Early in the pandemic, theoretical concerns were raised about ACE inhibitors and angiotensin receptor blockers. Research in March 2020 found no evidence to justify stopping these medications in people who take them for conditions such as high blood pressure. One study from April 2020 found that people with COVID-19 and hypertension had lower all-cause mortality when on these medications. Similar concerns were raised about non-steroidal anti-inflammatory drugs (NSAIDs) such as ibuprofen; these were likewise not borne out, and NSAIDs may both be used to relieve symptoms of COVID-19 and continue to be used by people who take them for other conditions.

People who use topical or systemic corticosteroids for respiratory conditions such as asthma or chronic obstructive pulmonary disease should continue taking them as prescribed even if they contract COVID-19.

The principal for obstetric management of COVID-19 include rapid detection, isolation, and testing, profound preventive measures, regular monitoring of fetus as well as of uterine contractions, peculiar case-to-case delivery planning based on severity of symptoms, and appropriate post-natal measures for preventing infection.

===Patients with simultaneous influenza infection===
Patients with simultaneous SARS CoV2 and influenza infection are more than twice as likely to die and more than four times as likely to need ventilation as patients with only COVID. It is recommended that patients admitted to hospital with COVID should be routinely tested to see if they also have influenza.
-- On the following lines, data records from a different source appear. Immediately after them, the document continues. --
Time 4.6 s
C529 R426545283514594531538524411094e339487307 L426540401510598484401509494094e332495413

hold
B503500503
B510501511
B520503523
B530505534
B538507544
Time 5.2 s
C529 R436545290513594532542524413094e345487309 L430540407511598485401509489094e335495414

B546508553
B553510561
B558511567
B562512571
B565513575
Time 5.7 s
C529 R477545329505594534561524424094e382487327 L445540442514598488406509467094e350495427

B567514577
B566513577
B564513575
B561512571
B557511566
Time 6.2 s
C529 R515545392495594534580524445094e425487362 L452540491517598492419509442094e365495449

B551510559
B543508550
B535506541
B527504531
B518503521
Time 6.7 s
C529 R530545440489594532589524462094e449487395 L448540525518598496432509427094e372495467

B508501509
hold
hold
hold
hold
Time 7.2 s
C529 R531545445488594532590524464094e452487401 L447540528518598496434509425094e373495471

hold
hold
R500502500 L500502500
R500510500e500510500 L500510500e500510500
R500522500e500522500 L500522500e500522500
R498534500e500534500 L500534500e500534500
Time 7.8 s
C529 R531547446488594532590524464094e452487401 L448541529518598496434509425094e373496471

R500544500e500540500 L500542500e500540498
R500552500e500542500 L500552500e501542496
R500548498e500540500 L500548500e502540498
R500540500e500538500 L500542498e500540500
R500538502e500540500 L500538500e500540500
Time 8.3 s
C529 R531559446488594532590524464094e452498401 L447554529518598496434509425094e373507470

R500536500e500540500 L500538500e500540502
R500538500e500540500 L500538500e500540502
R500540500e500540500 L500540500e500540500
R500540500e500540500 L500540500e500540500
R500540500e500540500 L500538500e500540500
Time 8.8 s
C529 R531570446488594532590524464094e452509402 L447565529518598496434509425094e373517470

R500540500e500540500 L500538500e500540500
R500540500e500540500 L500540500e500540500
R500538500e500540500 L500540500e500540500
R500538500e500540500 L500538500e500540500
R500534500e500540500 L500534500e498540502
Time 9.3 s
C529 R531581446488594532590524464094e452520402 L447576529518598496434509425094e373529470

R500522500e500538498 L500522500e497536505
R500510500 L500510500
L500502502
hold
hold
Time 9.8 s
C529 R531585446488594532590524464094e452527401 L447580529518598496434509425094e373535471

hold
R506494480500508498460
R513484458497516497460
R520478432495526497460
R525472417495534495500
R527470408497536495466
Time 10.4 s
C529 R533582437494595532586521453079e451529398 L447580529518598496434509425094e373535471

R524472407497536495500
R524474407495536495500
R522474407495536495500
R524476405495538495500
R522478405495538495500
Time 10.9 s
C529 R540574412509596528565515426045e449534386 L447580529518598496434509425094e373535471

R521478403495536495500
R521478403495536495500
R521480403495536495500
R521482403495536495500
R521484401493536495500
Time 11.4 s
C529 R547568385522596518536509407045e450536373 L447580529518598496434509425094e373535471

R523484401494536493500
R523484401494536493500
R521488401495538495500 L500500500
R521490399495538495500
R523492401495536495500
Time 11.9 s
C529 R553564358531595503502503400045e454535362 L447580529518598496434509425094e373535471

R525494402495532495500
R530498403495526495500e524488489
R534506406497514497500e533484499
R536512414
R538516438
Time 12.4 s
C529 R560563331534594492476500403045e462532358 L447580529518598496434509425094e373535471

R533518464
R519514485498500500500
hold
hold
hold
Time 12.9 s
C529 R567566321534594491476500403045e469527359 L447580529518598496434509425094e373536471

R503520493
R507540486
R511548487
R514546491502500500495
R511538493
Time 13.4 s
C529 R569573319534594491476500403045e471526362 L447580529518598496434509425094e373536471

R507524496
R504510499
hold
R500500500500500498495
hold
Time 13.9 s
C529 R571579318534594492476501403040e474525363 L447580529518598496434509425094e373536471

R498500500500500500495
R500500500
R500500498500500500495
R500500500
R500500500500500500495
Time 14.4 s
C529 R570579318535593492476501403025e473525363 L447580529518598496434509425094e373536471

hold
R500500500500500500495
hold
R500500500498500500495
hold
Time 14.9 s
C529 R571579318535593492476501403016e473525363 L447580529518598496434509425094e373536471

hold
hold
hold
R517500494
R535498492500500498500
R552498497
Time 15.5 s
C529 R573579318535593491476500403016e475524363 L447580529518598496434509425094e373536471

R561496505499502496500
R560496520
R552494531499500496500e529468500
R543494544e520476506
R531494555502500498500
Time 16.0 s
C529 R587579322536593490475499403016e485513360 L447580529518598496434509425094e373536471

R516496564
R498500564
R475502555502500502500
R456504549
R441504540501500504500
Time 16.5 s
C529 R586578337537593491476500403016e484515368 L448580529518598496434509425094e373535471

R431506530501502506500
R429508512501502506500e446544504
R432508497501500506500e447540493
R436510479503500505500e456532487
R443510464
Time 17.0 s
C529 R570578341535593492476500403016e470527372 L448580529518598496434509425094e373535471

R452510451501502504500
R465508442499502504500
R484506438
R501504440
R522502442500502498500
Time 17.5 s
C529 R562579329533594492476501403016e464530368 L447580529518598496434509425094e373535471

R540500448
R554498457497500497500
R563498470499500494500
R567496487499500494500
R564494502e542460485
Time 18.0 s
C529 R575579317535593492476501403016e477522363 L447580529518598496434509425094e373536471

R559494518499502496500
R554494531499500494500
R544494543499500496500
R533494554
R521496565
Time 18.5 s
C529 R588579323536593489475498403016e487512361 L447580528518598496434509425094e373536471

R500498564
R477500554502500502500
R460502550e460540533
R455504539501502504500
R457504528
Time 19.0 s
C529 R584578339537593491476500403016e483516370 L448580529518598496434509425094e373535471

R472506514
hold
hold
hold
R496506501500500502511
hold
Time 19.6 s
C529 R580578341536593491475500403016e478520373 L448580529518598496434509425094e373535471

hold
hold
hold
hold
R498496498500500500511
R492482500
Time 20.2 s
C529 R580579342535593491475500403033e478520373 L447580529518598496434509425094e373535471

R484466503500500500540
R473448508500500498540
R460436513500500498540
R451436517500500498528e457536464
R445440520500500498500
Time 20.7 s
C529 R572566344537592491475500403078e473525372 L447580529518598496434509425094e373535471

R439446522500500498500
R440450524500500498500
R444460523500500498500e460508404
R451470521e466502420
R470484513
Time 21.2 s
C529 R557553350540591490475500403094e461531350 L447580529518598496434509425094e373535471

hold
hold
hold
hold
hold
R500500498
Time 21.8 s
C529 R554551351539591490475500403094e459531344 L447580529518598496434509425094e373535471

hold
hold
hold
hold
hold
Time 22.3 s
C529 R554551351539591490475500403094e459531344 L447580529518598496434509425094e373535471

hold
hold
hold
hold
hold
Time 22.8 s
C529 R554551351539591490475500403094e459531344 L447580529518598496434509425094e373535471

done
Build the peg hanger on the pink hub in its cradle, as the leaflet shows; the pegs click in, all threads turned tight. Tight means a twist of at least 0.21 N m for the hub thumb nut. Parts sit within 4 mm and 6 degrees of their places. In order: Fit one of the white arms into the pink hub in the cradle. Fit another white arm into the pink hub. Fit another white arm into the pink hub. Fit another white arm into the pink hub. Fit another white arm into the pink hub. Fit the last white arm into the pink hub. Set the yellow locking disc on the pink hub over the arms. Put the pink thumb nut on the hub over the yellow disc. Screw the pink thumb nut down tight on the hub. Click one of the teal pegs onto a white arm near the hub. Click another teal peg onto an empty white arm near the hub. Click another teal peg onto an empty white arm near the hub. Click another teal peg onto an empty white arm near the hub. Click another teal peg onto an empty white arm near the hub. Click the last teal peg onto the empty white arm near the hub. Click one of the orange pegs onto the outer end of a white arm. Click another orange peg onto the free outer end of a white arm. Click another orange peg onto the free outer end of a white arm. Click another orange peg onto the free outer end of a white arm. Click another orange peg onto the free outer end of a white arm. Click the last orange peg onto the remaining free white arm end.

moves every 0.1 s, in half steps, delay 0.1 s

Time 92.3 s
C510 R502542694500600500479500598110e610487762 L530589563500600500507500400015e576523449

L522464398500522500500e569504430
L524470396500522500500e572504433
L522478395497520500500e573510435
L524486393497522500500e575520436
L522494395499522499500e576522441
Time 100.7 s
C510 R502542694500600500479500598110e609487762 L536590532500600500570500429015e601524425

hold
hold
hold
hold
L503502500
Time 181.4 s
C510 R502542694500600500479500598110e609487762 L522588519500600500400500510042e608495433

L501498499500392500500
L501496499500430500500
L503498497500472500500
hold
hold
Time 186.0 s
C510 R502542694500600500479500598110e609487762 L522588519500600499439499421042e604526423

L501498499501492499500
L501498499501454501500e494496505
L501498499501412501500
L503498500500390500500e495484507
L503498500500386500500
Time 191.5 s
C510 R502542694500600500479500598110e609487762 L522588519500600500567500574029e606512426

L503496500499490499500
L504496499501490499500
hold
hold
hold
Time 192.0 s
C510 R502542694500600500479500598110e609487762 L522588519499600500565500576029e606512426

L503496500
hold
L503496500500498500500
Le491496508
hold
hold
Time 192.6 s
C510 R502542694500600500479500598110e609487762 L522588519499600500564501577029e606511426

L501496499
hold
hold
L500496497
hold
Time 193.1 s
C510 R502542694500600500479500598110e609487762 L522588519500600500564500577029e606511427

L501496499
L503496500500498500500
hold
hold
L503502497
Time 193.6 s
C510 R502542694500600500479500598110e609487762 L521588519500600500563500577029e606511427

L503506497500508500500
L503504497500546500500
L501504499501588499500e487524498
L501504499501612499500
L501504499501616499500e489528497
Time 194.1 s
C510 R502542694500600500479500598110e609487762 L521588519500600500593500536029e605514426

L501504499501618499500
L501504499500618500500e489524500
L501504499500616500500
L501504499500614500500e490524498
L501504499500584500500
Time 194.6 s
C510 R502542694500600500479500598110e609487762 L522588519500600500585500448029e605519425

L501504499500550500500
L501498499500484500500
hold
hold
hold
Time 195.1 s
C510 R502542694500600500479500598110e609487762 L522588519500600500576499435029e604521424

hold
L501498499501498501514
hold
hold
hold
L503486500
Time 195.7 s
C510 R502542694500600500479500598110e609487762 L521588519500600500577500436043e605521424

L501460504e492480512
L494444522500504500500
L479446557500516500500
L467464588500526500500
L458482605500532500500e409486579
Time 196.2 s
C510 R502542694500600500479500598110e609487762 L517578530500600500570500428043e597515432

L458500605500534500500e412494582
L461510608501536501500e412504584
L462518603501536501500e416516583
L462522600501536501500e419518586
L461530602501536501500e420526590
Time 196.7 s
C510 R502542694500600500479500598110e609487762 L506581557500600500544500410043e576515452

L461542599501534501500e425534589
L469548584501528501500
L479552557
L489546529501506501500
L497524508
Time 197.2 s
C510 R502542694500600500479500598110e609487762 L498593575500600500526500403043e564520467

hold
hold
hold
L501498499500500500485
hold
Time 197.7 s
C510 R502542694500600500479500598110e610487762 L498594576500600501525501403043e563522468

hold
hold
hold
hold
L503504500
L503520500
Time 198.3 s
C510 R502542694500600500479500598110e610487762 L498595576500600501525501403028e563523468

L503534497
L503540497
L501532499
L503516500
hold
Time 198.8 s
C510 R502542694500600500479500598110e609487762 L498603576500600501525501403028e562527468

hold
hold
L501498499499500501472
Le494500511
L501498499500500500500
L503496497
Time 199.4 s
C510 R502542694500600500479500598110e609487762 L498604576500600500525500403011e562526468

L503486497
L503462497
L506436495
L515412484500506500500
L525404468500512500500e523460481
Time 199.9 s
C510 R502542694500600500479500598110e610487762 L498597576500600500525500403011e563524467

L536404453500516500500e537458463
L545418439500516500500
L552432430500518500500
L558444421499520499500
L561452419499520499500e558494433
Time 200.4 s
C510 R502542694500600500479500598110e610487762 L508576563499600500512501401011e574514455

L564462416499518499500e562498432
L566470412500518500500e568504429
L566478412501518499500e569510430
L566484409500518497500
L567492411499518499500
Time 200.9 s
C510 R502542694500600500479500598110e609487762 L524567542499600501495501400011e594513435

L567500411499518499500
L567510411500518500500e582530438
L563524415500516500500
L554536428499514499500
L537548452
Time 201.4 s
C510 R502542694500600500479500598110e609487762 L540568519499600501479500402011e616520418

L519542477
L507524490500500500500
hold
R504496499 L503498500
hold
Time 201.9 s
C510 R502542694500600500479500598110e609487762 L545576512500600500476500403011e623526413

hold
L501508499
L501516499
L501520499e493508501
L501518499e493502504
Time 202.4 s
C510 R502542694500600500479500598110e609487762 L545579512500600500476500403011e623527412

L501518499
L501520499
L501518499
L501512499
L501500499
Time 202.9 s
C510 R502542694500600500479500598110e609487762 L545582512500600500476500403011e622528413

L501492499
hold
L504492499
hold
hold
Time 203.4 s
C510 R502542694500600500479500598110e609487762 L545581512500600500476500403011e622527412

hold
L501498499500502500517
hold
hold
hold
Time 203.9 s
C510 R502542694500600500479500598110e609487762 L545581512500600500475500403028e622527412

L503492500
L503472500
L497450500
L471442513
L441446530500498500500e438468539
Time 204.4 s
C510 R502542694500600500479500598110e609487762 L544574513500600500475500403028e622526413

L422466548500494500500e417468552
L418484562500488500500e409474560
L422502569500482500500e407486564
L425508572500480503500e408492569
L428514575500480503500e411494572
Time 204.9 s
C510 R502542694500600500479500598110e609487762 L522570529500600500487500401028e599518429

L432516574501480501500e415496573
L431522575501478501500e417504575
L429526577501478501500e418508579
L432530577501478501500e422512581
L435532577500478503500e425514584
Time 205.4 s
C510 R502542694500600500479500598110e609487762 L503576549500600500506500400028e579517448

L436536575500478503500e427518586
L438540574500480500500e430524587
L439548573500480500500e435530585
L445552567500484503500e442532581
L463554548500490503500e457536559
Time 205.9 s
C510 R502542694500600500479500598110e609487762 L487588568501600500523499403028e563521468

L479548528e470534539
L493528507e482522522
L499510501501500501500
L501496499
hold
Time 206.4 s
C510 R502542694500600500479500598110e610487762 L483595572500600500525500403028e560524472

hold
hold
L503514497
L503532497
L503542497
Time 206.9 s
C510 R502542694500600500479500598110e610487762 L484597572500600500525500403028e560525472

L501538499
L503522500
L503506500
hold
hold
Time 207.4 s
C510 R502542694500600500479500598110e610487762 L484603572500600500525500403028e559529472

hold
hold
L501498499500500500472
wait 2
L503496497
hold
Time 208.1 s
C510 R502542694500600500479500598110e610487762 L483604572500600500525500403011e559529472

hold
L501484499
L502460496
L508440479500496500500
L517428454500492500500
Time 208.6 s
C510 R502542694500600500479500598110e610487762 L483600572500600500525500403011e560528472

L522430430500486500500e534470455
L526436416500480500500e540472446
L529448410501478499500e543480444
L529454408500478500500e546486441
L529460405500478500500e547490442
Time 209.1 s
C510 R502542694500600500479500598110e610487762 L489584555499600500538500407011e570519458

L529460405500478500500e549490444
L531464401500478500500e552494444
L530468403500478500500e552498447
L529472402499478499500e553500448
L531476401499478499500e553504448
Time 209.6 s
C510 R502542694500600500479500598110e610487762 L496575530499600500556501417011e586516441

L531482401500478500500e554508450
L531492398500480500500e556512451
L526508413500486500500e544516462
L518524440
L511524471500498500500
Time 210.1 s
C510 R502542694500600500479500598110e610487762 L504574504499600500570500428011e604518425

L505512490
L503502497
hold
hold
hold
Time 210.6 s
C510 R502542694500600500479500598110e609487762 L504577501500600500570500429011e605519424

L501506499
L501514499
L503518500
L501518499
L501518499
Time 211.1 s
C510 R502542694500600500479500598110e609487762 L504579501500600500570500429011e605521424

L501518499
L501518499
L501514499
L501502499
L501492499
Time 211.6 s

The public are advised to get vaccinated against both Influenza and COVID.

== Epidemiology ==
Severe cases are most common in older adults (those older than 60 years, and especially those older than 80 years). Many developed countries do not have enough hospital beds per capita, which limits a health system's capacity to handle a sudden spike in the number of COVID-19 cases severe enough to require hospitalisation. This limited capacity is a significant driver behind calls to flatten the curve. One study in China found 5% were admitted to intensive care units, 2.3% needed mechanical support of ventilation, and 1.4% died. In China, approximately 30% of people in hospital with COVID-19 are eventually admitted to ICU.